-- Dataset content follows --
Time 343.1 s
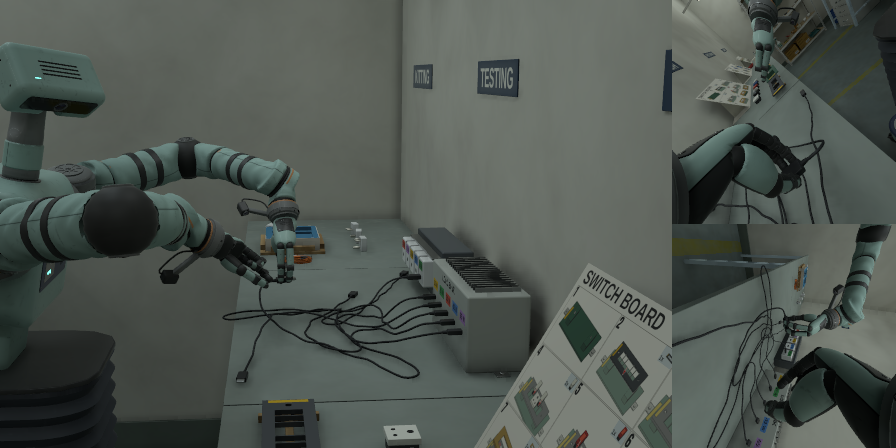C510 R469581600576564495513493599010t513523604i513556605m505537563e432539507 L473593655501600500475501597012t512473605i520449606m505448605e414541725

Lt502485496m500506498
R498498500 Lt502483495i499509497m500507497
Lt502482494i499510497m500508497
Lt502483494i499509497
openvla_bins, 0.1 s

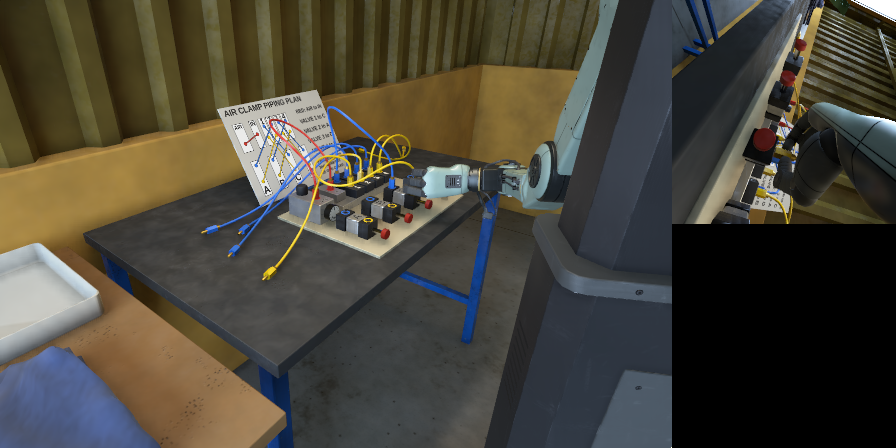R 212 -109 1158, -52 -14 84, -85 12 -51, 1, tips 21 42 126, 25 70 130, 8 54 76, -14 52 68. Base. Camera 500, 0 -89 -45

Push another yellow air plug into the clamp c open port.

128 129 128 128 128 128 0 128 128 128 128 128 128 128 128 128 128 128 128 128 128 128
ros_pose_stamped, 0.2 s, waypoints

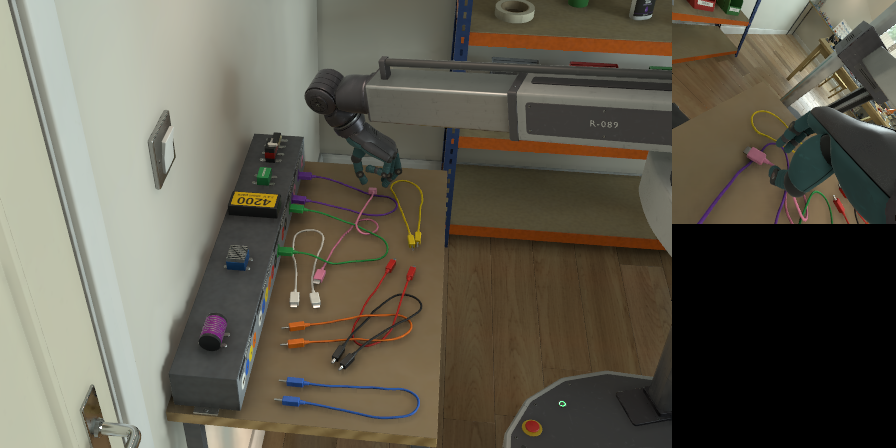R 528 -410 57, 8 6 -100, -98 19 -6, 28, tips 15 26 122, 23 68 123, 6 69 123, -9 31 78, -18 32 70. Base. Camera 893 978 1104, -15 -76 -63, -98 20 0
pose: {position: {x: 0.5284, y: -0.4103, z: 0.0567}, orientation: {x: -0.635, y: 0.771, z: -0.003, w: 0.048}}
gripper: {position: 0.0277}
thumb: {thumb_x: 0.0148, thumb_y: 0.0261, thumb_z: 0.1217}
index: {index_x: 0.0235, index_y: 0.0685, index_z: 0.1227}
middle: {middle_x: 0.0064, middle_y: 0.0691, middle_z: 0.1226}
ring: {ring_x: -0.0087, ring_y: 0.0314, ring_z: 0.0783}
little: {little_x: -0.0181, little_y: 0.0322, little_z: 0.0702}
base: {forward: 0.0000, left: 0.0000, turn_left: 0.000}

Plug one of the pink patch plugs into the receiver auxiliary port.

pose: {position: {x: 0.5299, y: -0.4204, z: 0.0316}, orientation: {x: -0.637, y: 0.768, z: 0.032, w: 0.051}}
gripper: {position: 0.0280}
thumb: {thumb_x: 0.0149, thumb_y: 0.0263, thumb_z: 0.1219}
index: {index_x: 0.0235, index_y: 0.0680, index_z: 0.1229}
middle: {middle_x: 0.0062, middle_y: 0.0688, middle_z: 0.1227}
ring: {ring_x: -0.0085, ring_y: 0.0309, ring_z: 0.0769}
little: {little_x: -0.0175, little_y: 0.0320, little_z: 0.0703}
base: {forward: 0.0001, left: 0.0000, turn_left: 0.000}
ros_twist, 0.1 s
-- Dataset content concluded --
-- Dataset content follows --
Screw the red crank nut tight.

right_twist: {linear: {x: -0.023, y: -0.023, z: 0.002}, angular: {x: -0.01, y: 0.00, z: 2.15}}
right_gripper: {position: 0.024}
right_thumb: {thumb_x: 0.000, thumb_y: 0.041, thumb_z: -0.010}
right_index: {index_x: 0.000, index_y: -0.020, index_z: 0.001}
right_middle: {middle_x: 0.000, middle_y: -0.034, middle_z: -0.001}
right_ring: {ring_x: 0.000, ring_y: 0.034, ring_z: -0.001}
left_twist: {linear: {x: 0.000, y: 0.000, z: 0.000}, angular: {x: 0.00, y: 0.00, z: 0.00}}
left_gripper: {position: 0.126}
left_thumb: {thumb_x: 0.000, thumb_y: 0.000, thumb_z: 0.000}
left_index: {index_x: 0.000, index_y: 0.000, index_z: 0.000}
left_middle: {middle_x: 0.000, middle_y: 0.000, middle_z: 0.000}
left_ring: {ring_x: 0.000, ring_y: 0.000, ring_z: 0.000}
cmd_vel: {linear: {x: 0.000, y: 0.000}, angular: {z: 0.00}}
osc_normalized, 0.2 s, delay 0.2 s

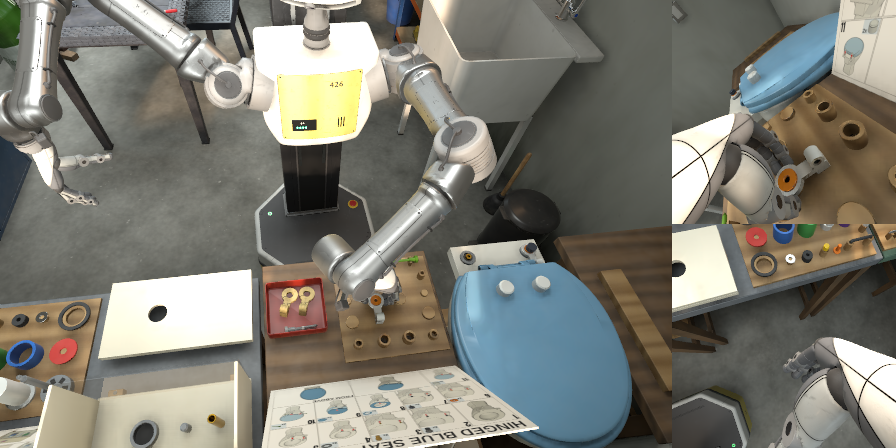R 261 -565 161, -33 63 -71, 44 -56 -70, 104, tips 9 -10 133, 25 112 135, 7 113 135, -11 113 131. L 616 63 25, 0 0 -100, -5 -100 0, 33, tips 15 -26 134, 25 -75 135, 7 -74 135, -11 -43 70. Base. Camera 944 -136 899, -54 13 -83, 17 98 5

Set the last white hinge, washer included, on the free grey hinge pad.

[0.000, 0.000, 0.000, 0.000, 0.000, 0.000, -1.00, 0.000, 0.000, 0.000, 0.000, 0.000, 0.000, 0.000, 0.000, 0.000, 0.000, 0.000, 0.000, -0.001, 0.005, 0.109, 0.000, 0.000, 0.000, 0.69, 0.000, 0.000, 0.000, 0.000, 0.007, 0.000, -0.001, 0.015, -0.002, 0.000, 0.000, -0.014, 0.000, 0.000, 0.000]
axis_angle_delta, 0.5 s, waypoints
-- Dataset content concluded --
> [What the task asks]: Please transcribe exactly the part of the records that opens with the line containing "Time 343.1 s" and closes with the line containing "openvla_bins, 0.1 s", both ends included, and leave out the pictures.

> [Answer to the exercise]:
Time 343.1 s
C510 R469581600576564495513493599010t513523604i513556605m505537563e432539507 L473593655501600500475501597012t512473605i520449606m505448605e414541725

Lt502485496m500506498
R498498500 Lt502483495i499509497m500507497
Lt502482494i499510497m500508497
Lt502483494i499509497
openvla_bins, 0.1 s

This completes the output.